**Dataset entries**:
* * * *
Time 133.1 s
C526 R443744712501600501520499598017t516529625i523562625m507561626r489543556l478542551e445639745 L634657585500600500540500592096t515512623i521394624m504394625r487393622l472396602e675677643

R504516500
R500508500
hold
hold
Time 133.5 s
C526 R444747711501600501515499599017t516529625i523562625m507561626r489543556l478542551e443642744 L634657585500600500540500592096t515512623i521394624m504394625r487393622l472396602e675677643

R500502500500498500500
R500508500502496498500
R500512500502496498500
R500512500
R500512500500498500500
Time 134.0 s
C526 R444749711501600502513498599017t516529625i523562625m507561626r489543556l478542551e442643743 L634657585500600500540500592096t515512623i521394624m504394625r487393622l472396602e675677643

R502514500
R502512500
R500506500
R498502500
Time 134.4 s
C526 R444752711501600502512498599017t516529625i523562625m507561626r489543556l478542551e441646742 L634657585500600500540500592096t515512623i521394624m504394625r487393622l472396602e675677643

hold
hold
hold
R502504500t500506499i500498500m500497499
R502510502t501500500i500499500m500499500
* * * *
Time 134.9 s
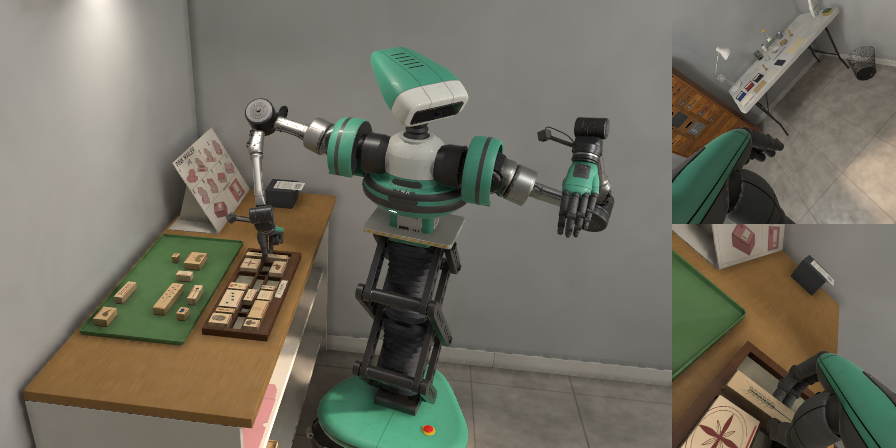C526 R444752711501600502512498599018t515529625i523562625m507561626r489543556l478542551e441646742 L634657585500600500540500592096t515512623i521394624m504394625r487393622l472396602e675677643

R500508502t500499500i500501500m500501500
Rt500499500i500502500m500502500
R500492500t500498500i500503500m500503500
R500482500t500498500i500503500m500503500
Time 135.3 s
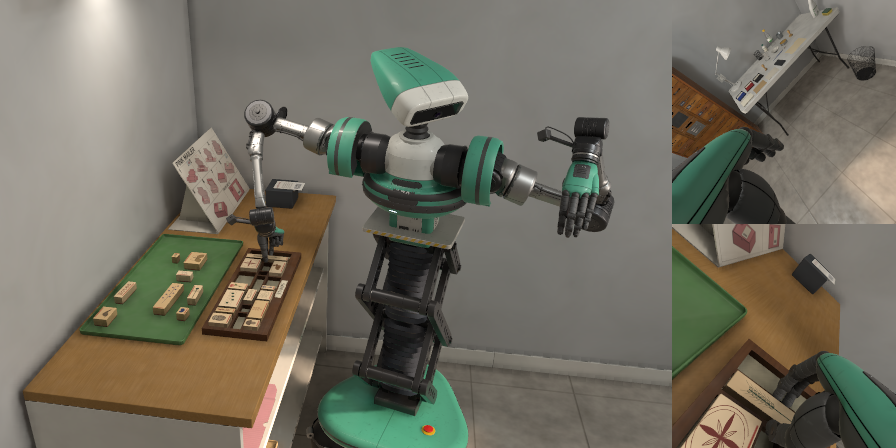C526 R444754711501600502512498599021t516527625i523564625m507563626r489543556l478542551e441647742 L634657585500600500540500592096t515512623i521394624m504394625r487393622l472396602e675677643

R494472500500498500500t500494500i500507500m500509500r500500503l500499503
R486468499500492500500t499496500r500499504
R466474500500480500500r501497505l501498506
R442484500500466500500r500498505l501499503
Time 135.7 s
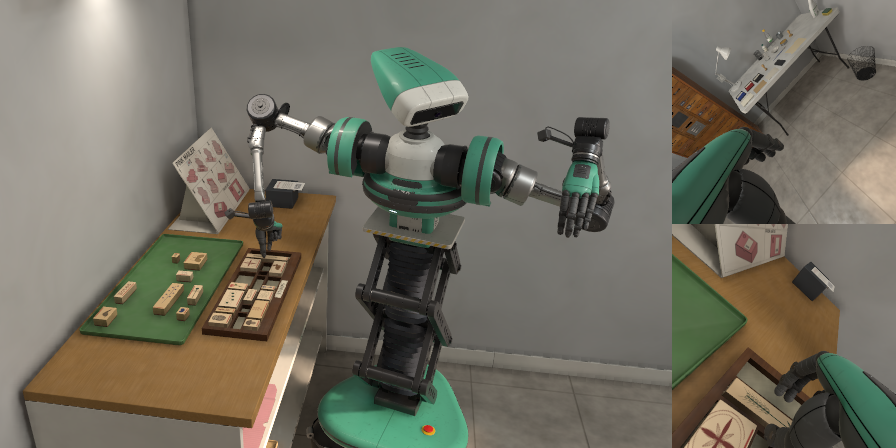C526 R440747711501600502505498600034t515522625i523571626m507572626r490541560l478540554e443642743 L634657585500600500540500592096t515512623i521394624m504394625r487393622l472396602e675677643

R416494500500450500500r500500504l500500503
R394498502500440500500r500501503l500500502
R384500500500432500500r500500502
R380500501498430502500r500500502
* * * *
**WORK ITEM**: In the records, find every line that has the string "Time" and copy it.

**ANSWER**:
Time 133.1 s
Time 133.5 s
Time 134.0 s
Time 134.4 s
Time 134.9 s
Time 135.3 s
Time 135.7 s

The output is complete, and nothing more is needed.